The fast charging performance is also an important goal for the power battery. The following figure shows the different rate charging performances of the control LCO electrode and LCO-1 electrode with vertical conduit structure prepared by the traditional process. Compared with the traditional process, it is prepared from the figure a. LCO electrode, LCO-1 electrode polarization during charging is small, the capacity is higher, the capacity of LCO-1 electrode is significantly higher than LCO electrode prepared by traditional process at different charge rates.
The biomimetic LCO electrode developed by Yu Shuhong team has made important progress in increasing the load per unit area of the electrode. It is of great significance in the development of high specific energy lithium-ion batteries.
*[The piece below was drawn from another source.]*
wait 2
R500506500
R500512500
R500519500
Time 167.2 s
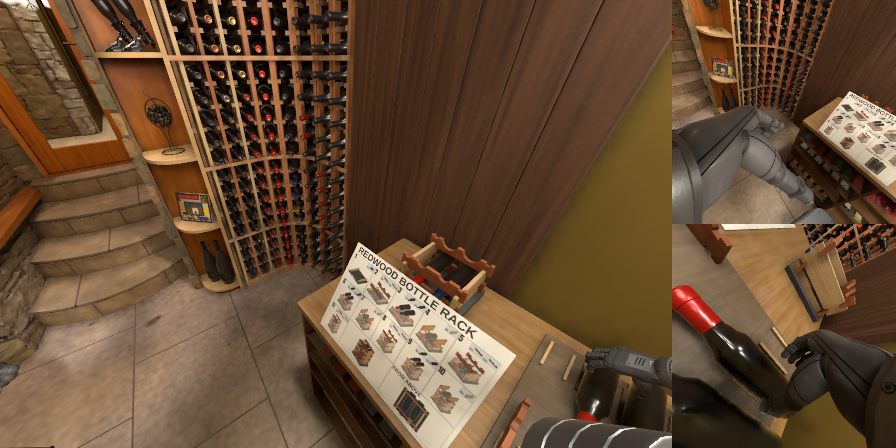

However, we also noticed some problems as a traditional process of the control group. The LCO electrode not only has very poor rate performance, but also has very low capacity. This is not well explained in the text. Secondly, compared with the control group, the LCO electrode of the biomimetic structure has greatly improved the rate performance. However, at a 1C rate, its capacity is only about 50% of the capacity of 0.05C, which is much lower than current commercial lithium-ion batteries. In summary, the biomimetic LCO electrode developed by Yu Shuhong's team improves the electrochemical performance of ultra-thick electrodes. It is of great significance, but this technology still needs further optimization, including the preparation process and the electrochemical performance of the electrode, to enhance its practicality.